In HMS Ilthuriel Captain Leir of the 13th flotilla had learned of the original collision and led K11, K12 and K17 back to the scene. This caused even more confusion as they were now steaming in the opposite direction to the rest of the fleet. They narrowly avoided a flotilla of destroyers before running into Little’s 12th flotilla. HMS Fearless, doing twenty-one knots, smashed into K17, whose crew abandoned ship as she sank in just eight minutes. By now chaos reigned. K3 almost rammed K4. K6 and K12 just avoided a
head-on collision.  K6 then tried to regain her position in the flotilla, but in doing so rammed K4, almost cutting it in half.

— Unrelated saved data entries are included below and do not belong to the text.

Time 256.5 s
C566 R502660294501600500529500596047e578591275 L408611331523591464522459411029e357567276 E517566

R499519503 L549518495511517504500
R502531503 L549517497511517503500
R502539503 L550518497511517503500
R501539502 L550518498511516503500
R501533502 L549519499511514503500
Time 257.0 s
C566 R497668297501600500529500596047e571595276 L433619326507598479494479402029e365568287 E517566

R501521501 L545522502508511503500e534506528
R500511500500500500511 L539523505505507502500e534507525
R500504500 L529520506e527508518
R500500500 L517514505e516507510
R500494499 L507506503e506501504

K4 went down very quickly, taking her crew with her. There were no survivors. To make matters even worse K7 scraped her keel over K4 as she went down.

The final tragedy came when the destroyers escorting the 5th Battle Squadron ploughed through the survivors of the K17 in the water. When she went down all fifty-six crew members had escaped. By the time the destroyers had passed only nine were left alive.

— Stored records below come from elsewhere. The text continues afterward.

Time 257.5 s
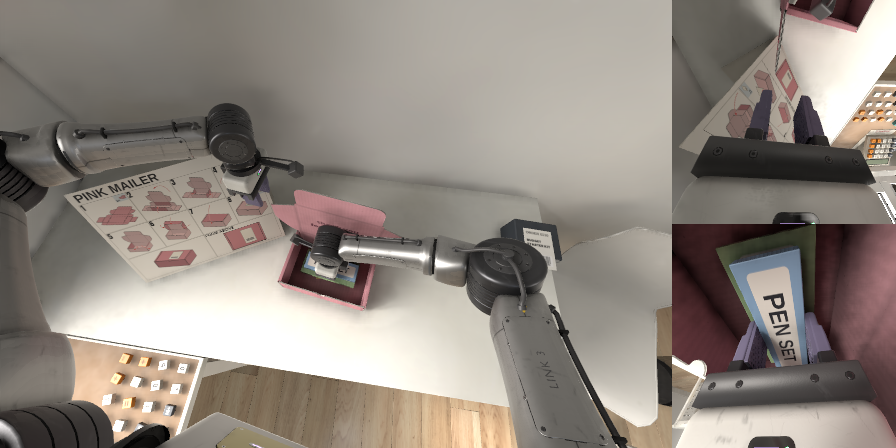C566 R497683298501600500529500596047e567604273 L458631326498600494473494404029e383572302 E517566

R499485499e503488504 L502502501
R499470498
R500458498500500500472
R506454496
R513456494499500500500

Stoker 1st Class James Henry Tredgett is commemorated on the Chatham Naval Memorial in Kent. After the first World War an appropriate way had to be found of commemorating those members of the Royal Navy who had no known grave, the majority of deaths having occurred at sea where no permanent memorial could be provided. An Admiralty Committee recommended that the three manning ports in Britain – Chatham, Plymouth and Portsmouth – should each have an identical memorial of unmistakable naval form. The names of over 8,000 sailors from the First World War are commemorated at Chatham, together with 10,000 from World War 2.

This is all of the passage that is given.